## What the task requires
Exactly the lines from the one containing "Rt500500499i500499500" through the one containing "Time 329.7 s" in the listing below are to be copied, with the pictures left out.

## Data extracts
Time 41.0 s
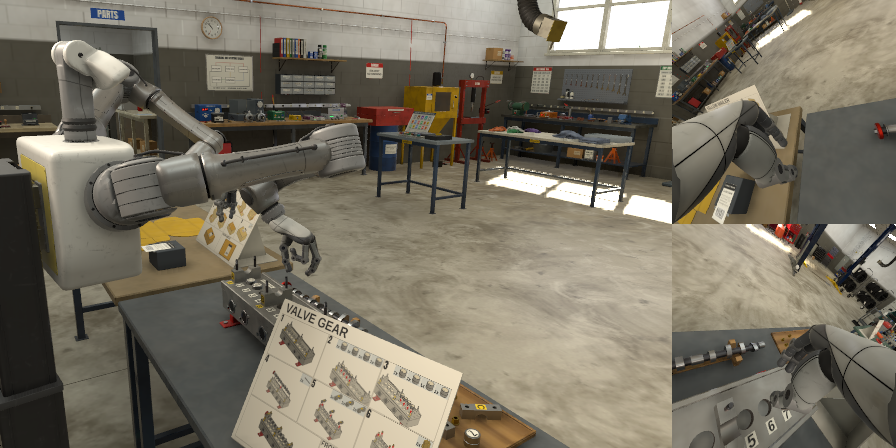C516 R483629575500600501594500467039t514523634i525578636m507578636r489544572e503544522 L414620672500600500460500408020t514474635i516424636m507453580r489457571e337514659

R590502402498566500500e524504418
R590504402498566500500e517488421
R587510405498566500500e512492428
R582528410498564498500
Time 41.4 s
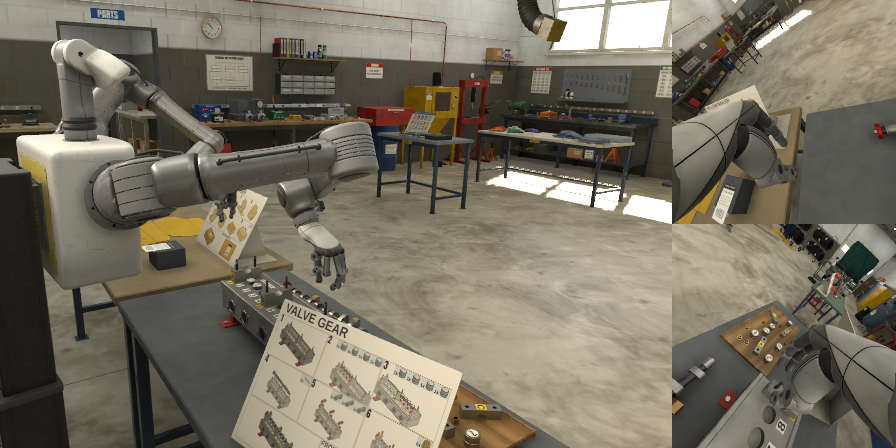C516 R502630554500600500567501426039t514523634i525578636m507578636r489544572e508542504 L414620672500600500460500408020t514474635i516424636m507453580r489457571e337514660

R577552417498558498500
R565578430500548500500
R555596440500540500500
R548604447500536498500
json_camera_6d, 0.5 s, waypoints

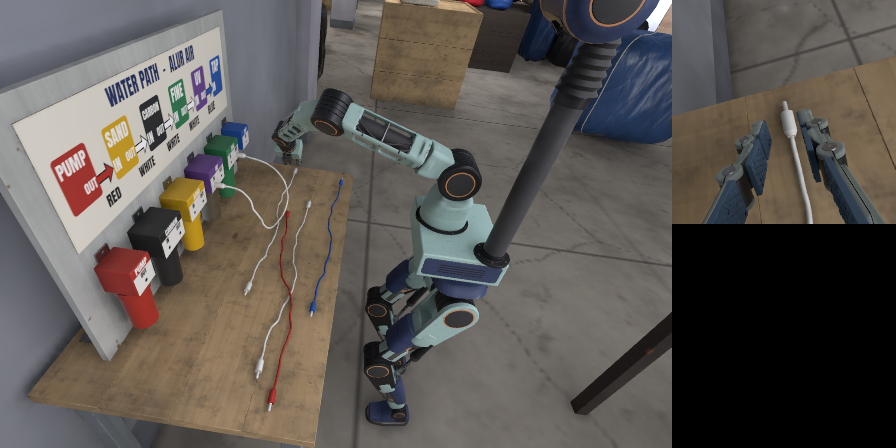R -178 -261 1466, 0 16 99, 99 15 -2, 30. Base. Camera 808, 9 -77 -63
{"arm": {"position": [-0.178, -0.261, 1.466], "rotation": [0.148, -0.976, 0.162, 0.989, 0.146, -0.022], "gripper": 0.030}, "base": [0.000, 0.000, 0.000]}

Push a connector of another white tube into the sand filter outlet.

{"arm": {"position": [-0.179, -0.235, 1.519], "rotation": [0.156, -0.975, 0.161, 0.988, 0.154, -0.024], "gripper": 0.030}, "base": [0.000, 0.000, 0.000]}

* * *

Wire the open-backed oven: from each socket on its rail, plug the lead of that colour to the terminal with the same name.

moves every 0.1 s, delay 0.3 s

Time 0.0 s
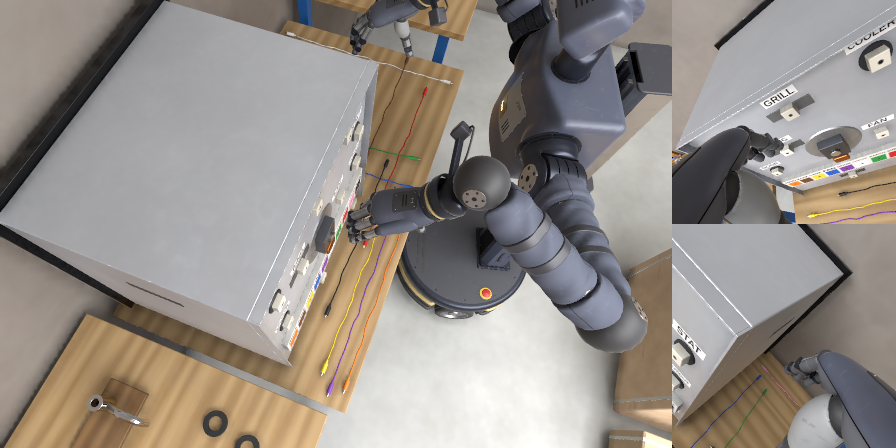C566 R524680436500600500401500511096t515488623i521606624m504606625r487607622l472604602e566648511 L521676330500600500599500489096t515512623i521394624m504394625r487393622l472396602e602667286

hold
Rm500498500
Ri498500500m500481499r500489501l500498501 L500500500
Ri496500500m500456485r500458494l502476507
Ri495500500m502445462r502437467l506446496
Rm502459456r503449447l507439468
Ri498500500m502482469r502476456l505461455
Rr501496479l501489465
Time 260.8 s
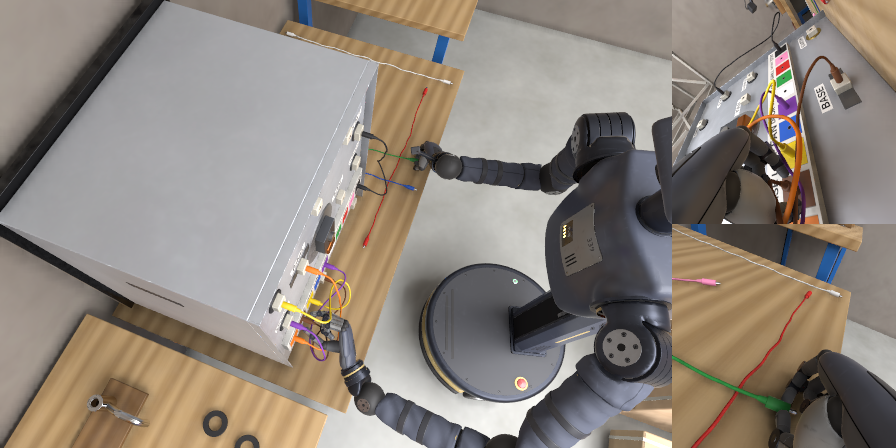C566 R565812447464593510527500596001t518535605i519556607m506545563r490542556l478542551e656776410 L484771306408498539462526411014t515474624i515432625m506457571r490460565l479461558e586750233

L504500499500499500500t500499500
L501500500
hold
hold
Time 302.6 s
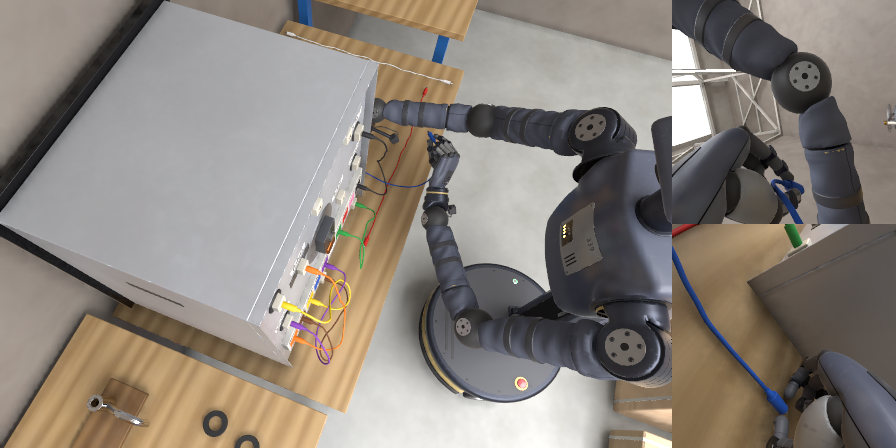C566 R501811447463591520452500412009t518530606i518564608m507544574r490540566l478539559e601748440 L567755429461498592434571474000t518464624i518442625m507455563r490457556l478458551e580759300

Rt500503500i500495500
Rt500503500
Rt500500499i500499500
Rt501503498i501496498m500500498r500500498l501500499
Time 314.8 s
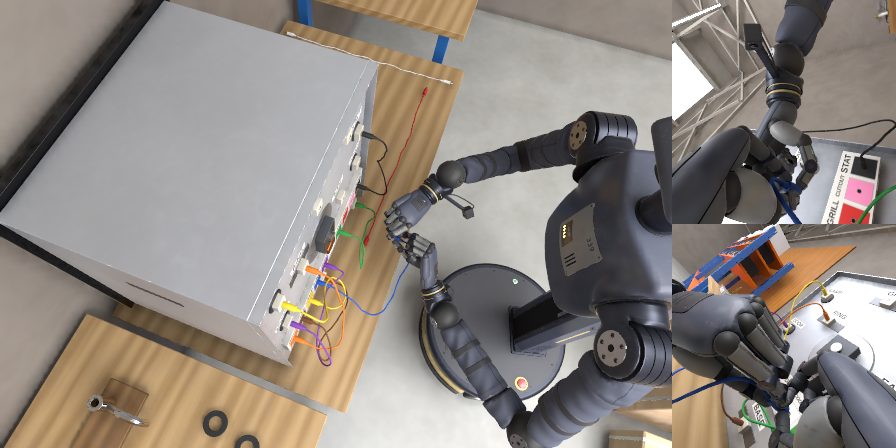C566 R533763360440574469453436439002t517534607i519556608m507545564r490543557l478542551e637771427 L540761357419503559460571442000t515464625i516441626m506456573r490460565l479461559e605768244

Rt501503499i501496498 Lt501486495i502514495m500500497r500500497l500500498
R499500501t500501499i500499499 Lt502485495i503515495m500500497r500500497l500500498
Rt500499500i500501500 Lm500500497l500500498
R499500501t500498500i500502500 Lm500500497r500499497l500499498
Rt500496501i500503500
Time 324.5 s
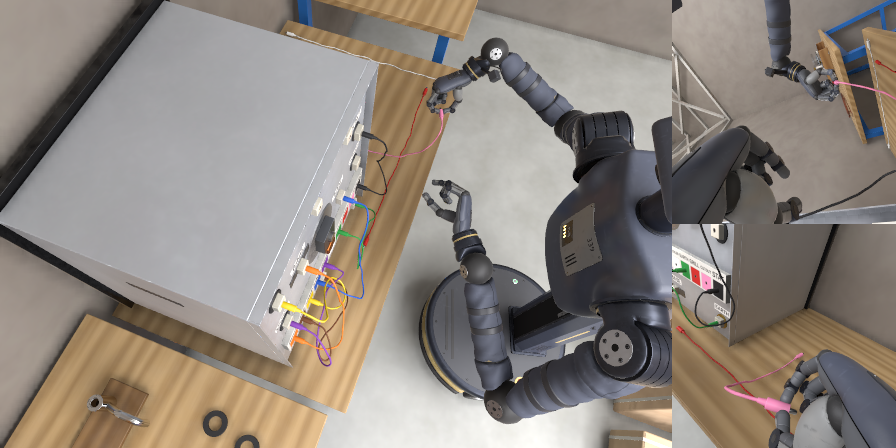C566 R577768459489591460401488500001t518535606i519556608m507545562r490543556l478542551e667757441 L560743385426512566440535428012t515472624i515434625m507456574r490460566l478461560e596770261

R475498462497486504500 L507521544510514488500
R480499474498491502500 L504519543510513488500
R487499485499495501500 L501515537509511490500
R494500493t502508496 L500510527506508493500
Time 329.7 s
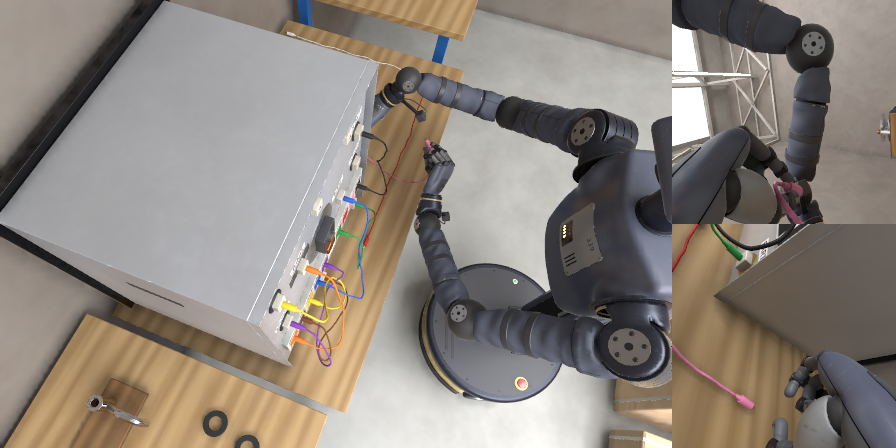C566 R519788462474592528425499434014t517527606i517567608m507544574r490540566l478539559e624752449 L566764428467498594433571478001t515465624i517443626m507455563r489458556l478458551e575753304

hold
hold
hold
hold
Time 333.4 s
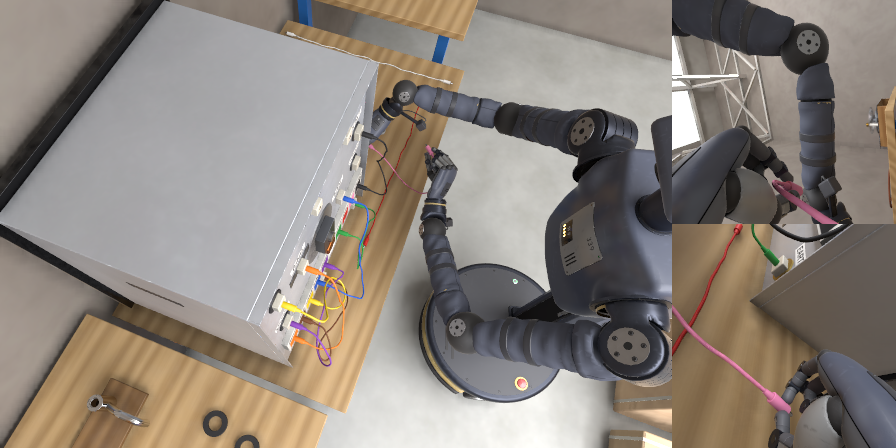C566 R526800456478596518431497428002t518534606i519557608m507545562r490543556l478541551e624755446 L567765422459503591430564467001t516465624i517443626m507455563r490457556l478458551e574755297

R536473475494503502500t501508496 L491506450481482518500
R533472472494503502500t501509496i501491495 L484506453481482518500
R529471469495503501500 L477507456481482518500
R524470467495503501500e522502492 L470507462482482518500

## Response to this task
Rt500500499i500499500
Rt501503498i501496498m500500498r500500498l501500499
Time 314.8 s
C566 R533763360440574469453436439002t517534607i519556608m507545564r490543557l478542551e637771427 L540761357419503559460571442000t515464625i516441626m506456573r490460565l479461559e605768244

Rt501503499i501496498 Lt501486495i502514495m500500497r500500497l500500498
R499500501t500501499i500499499 Lt502485495i503515495m500500497r500500497l500500498
Rt500499500i500501500 Lm500500497l500500498
R499500501t500498500i500502500 Lm500500497r500499497l500499498
Rt500496501i500503500
Time 324.5 s
C566 R577768459489591460401488500001t518535606i519556608m507545562r490543556l478542551e667757441 L560743385426512566440535428012t515472624i515434625m507456574r490460566l478461560e596770261

R475498462497486504500 L507521544510514488500
R480499474498491502500 L504519543510513488500
R487499485499495501500 L501515537509511490500
R494500493t502508496 L500510527506508493500
Time 329.7 s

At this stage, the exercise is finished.